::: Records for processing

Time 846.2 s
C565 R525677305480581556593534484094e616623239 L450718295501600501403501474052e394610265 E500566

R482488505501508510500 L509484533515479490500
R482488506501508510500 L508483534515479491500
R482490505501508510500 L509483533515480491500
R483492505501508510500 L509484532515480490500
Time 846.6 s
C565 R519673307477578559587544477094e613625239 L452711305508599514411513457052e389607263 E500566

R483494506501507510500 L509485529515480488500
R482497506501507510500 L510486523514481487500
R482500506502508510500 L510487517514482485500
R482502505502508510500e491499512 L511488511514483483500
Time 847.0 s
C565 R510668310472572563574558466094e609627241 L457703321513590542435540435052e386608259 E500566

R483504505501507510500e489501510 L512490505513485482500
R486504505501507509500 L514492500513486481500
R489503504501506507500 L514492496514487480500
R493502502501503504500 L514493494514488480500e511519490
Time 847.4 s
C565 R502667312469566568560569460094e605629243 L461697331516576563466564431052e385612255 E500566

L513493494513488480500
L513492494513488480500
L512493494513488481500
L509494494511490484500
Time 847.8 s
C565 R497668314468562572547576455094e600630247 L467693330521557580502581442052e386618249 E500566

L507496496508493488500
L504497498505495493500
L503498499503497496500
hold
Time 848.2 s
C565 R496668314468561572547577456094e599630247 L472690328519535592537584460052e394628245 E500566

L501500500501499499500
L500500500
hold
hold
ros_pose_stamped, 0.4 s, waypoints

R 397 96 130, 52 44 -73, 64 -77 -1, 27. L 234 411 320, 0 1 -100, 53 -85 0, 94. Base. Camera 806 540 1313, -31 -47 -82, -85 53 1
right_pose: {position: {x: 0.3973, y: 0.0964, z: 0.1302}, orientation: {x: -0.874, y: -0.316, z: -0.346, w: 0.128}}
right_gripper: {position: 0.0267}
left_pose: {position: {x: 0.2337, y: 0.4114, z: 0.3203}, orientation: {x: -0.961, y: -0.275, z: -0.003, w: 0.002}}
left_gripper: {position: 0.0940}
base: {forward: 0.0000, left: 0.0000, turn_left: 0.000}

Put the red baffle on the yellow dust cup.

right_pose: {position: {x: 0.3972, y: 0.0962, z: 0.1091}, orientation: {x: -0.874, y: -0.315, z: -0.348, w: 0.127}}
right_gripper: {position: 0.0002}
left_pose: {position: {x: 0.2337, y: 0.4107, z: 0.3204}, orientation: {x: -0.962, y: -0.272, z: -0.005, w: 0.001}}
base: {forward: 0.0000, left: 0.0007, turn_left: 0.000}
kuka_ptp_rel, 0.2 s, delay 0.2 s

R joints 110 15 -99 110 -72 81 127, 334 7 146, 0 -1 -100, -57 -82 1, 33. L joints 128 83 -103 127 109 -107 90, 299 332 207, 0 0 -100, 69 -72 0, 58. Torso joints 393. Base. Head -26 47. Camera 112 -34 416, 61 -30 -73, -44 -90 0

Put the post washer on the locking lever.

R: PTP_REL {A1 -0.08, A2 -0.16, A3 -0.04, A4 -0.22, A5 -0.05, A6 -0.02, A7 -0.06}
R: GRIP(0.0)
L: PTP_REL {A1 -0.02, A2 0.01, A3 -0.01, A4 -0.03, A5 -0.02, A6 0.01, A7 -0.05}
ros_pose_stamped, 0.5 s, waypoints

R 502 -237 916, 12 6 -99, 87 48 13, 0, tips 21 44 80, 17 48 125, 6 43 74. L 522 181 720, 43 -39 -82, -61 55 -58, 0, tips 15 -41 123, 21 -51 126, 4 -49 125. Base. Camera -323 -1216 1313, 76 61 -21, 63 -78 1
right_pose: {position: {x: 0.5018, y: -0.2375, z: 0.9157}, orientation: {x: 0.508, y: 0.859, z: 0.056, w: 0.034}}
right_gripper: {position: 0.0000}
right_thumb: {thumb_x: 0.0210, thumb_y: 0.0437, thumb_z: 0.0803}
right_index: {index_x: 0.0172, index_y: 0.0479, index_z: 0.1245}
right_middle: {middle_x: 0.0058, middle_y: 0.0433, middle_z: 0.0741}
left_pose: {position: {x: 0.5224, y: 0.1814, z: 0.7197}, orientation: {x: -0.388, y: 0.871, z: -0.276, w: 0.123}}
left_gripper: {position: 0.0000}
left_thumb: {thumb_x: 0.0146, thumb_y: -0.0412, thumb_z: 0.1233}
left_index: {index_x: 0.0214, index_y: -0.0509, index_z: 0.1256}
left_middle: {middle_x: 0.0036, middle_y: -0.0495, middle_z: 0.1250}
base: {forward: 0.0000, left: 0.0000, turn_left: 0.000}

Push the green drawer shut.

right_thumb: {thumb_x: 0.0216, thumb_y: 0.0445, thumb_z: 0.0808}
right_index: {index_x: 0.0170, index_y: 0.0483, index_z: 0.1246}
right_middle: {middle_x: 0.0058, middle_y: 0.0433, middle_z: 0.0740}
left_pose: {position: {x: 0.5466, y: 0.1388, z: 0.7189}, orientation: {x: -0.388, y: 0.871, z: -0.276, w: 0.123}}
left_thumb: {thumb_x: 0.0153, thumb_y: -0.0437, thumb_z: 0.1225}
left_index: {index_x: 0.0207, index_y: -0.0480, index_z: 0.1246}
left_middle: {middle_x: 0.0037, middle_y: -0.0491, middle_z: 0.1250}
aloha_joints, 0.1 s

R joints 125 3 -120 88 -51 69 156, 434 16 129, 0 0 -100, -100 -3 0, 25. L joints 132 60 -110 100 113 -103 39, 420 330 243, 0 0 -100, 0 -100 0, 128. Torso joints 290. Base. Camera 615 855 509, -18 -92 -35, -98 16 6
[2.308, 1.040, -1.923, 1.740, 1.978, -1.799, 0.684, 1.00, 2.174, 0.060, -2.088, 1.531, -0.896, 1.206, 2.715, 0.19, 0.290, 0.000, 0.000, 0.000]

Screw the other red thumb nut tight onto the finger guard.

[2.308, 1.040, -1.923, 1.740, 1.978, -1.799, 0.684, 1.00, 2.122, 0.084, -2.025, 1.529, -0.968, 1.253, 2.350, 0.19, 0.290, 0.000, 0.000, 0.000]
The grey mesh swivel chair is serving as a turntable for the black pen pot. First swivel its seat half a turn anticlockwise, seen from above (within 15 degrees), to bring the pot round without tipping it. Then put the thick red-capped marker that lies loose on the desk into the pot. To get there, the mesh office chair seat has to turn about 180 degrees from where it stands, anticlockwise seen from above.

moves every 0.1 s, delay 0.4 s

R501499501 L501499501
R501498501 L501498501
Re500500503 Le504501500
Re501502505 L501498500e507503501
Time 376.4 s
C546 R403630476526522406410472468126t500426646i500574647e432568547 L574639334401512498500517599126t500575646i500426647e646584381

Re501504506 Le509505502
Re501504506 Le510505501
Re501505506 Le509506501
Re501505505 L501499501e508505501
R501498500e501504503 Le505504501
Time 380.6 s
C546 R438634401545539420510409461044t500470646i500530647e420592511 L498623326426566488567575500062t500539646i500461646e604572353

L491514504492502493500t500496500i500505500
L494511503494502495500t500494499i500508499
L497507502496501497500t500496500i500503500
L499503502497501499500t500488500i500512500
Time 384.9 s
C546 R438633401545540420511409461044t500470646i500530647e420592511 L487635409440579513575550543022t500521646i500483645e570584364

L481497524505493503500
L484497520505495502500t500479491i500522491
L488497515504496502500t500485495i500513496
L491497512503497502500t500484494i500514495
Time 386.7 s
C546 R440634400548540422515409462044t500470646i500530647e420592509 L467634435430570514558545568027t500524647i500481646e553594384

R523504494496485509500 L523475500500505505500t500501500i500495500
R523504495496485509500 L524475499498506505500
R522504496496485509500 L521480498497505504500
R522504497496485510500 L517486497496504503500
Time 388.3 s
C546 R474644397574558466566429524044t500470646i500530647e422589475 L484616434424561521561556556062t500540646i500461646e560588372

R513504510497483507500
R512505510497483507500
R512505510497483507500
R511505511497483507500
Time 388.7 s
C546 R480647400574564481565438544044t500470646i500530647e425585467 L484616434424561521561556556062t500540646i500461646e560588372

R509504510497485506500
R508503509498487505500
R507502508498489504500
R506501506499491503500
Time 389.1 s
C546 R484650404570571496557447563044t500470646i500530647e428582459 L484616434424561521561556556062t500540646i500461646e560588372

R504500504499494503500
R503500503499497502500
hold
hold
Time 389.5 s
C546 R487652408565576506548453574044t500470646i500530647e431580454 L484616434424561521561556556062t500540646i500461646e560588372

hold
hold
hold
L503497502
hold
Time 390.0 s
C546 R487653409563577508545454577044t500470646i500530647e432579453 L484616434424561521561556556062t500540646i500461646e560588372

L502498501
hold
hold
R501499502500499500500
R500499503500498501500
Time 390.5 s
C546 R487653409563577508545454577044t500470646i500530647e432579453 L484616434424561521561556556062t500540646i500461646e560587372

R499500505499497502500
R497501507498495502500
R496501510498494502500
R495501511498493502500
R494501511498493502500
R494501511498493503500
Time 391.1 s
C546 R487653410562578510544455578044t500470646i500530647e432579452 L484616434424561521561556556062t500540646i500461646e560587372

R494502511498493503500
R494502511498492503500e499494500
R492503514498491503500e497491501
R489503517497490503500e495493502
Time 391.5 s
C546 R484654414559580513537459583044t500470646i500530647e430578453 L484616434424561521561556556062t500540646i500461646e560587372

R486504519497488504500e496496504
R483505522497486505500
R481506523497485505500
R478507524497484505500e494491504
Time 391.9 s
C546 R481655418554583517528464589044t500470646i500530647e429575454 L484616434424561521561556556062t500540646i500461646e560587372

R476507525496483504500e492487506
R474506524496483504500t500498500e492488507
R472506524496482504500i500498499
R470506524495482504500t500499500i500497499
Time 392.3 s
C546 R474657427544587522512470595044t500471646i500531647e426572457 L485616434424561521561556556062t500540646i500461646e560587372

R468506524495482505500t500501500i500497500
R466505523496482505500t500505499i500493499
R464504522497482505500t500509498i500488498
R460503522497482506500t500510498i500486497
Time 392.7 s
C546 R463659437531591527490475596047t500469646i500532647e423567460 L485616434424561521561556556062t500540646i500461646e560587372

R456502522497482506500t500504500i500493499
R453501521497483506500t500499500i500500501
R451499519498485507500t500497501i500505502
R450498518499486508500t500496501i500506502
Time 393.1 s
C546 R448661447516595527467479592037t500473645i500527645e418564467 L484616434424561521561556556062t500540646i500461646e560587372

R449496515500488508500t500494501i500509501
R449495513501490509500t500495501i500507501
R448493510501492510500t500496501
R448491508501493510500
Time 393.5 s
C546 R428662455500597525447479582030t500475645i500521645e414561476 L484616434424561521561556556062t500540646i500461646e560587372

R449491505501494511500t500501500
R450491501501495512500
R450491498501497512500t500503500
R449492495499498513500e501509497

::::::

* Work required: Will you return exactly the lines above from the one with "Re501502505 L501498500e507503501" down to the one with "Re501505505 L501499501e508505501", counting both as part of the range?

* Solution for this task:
Re501502505 L501498500e507503501
Time 376.4 s
C546 R403630476526522406410472468126t500426646i500574647e432568547 L574639334401512498500517599126t500575646i500426647e646584381

Re501504506 Le509505502
Re501504506 Le510505501
Re501505506 Le509506501
Re501505505 L501499501e508505501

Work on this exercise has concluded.